# Difference between residuals and idiosyncratic errors?

I have a simple question. I want to know the difference between the residuals obtained from a model and idiosyncratic errors.

The biggest difference is that residuals is a term used in statistics and "idiosyncratic errors" isn't.

In statistics there is a distinction between error and residuals, where in the model

$$y = f(x) + \varepsilon$$

$$\varepsilon$$ is the error term, while

$$r = y - \hat y$$

where $$\hat y$$ is the fitted value, is the residual.

I did a quick online search and appears in publications be econometricians, like those slides

The basic panel data model is given by:

$$y_{it} = \beta_0 + \beta_1 x_{1,it} + \beta_2 x_{2,it} + \dots + \beta_K x_{K,it} + a_i + u_{it}, \qquad (18)$$

with idiosyncratic errors $$u_{it}$$ [...]

where clearly they mean the error term. Same here where the author also has econometrics background, or discussed on /r/econometrics.

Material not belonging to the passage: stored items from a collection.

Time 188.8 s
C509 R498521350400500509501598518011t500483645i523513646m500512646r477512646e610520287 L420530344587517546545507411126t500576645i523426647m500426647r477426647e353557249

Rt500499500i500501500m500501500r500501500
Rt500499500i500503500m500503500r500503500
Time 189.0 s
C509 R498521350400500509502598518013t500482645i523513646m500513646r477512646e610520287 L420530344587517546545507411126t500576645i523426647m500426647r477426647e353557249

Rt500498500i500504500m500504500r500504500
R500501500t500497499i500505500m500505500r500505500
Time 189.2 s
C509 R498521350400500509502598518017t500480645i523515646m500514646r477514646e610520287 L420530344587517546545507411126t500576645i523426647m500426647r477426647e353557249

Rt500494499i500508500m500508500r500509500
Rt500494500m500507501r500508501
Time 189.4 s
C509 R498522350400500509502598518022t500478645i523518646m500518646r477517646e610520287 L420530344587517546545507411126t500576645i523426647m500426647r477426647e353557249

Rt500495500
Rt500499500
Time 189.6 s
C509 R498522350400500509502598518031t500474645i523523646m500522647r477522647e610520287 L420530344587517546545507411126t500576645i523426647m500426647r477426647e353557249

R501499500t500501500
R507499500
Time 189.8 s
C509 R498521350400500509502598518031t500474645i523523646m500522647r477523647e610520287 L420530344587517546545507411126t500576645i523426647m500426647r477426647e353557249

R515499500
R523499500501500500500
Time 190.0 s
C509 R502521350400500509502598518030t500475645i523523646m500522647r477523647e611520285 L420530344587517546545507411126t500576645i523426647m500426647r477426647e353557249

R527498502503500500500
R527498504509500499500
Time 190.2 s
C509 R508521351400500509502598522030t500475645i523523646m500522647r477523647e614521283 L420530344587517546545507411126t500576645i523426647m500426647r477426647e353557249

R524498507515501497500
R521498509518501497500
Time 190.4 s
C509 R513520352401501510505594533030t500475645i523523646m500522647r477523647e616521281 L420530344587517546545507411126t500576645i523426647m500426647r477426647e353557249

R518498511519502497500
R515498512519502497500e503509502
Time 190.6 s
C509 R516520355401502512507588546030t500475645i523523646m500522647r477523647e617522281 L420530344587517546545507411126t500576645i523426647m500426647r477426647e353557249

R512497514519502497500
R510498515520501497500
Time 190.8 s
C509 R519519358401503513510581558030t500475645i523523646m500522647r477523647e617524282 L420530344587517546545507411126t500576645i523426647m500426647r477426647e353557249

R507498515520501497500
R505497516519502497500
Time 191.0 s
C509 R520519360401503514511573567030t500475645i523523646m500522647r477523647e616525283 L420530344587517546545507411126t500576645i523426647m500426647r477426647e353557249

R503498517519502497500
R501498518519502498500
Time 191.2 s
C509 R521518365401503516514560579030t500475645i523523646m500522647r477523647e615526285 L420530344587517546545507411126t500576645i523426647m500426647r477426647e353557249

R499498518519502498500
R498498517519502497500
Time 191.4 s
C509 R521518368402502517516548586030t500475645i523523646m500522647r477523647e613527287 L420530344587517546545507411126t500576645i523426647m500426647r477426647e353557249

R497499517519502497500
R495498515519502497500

• Great explanation! If the errors in the model are allowed to follow and AR(1) process, does it mean that residuals can also follow an AR(1) process? Jan 12, 2022 at 8:03
• If $\hat y$ is a prediction, I would say $r=y-\hat y$ is a prediction error, not a residual. It would be a residual if $\hat y$ were a fitted value. Jan 12, 2022 at 8:05
• @RichardHardy yeah, corrected.
– Tim
Jan 12, 2022 at 8:06